Obituary: Jean and Tony Greenslade

Jean Haggart Greenslade, with her charming Scottish lilt, was born on May 26th, 1933, in Bonnyrigg, Scotland to Jane and William Campbell. She attended Bonnyrigg Primary and Lasswade secondary schools, followed by commercial college for secretarial studies.

James Anthony Greenslade, or Tony as he was known to many, was born on January 12th, 1936, in Epsom, Surrey, to Irene and Alexander Greenslade. He pursued his passion for engineering at Merchant Taylors school, Bootle Technical College, and Heriot-Watt College in Edinburgh, gaining his Institute of Electrical Engineering and later his Institute of Mechanical Engineering certifications.

Their story together began in 1955 at the New Cavendish Ballroom in Edinburgh.
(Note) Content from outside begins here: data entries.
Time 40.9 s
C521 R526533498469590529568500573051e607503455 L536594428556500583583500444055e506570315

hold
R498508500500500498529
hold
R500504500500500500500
A joyous engagement followed in 1957, culminating in a beautiful wedding at Cockpen church in 1958. Together, they embarked on a life filled with love, adventure and 65 remarkable years of marriage.

Their life together unfolded across various locations, including Edinburgh (where David was born in 1960), Manchester (where Denise joined the family in 1963), Duffield, Rustington, Dartford, and Fareham, before finally settling in Kirkham, Lancashire, in 1988.
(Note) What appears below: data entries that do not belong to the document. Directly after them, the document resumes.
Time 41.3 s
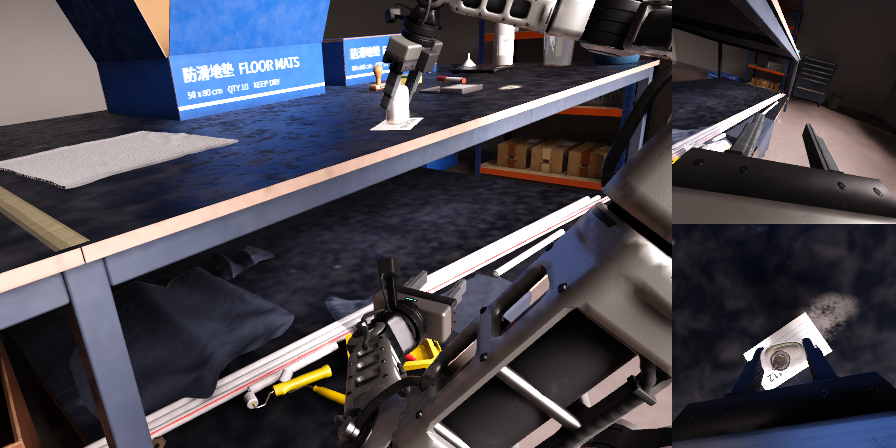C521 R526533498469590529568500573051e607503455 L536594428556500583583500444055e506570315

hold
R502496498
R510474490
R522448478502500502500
My memories of them bloom most vividly in the Kirkham years. Their home, with its seemingly endless supply of malt loaf and the flip-up footrest chairs (that I thought were magic), became a place I enjoyed visiting. Grandma, helped me navigate the world of logic puzzles and generously provided me with my own copies of Puzzler magazine. Grandad’s passion for trains and engineering was readily shared along with enthusiastic explanations of scientific principles using coloured glass and magnifying lenses. Books and newspaper supplements were saved for my visits, and there were trips to the Kirkham cafe where I discovered the joy of lime milkshakes. Grandad also introduced me to the world of computers and games, leading to many train simulation challenges (which I usually managed to crash!).

Beyond Kirkham, they took me on memorable journeys: exploring Albert Dock’s history, visiting the Cosgrove Hall exhibition (which ignited my love for narratives like “The Wind in the Willows”); exploring the Lake District by train/boat and visiting Beatrix Potter landmarks; and enjoying countless narrated adventures atop double-decker buses, steam trains and open trams. Together, we embarked on adventures: trips to garden centres (where we ate omelettes, and bought niknacks but never looked at plants!), explorations along the Lytham seafront, and journeys through miniature villages. I also fondly remember the magical world of Rupert Bear brought to life on stage, a testament to Grandma’s love and support for my brother’s, her grandchild’s, interests.

A few years after I got my own car, I embarked on a special road trip with my grandad, revisiting places filled with his personal stories and, of course, a delicious pub lunch. In my final conversations with Grandma, her voice, imbued with that familiar Scottish lilt, spoke of immense love and gratitude. She acknowledged my brother Matt’s unwavering support over the past few years and cherished the “lovely girls” that her grandsons had found.

Though their physical journeys have ended, Tony on August 11th, 2023 and Jean on February 11th, 2024, their legacy lives on. They leave behind, as Thucydides phrased it, “not words engraved on stone monuments but the memories woven into the lives of others.”